Sacramenten zijn dus trainingen die ons meer zekerheid geven over de betrouwbaarheid van Gods Woord. En omdat wij vleselijk zijn, worden ze door middel van vleselijke dingen zichtbaar gemaakt, om ons zo in overeenstemming met de traagheid van ons begrip te onderwijzen en bij de hand te leiden, net zoals een mentor doet met kinderen. Daarom noemt Augustinus een sacrament een zichtbaar woord, omdat het Gods beloften voor ogen houdt alsof ze op een schilderij staan afgebeeld en zichtbaar neerzet alsof ze in een beeld zijn uitgehouwen.1
Er kunnen ook nog andere vergelijkingen gemaakt worden die nog duidelijker aanduiden wat sacramenten zijn. We noemen ze bijvoorbeeld steunpilaren voor ons geloof. Een gebouw staat en rust weliswaar op het fundament. Maar toch staat het extra stevig dankzij de pilaren die eronder gezet worden. En zo rust geloof op Gods Woord als fundament.
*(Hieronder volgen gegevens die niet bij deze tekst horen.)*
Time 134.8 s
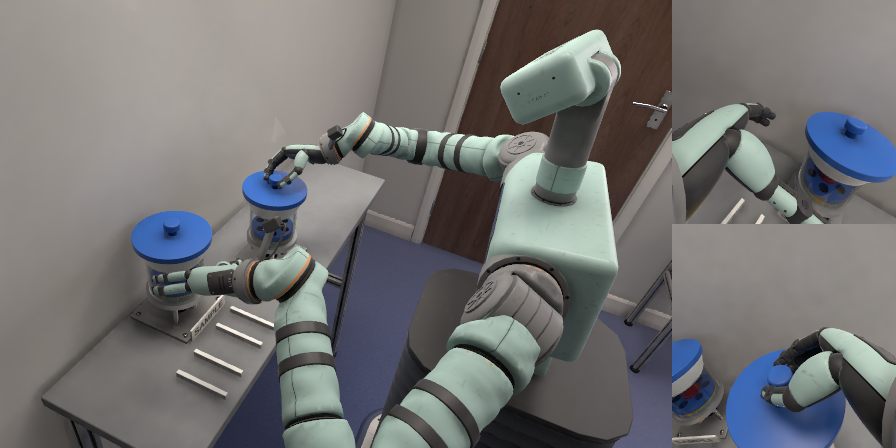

Maar als de sacramenten erbij komen, steunt het daarop extra stevig, net als op pilaren.
Nog een voorbeeld: we zeggen dat sacramenten spiegels zijn waarin je de rijkdom kunt zien die God ons geeft. Want in de sacramenten openbaart Hij zich aan ons – dat heb ik al gezegd – voor zover het ons in onze stompzinnigheid gegeven is om Hem te kennen. En Hij geeft ons daarin een nog duidelijker bewijs van zijn welwillendheid en liefde voor ons dan in zijn Woord.
1Augustinus, In Ioannis euangelium tractatus, 80,3; Augustinus, Contra Faustum Manichaeum XIX, 16.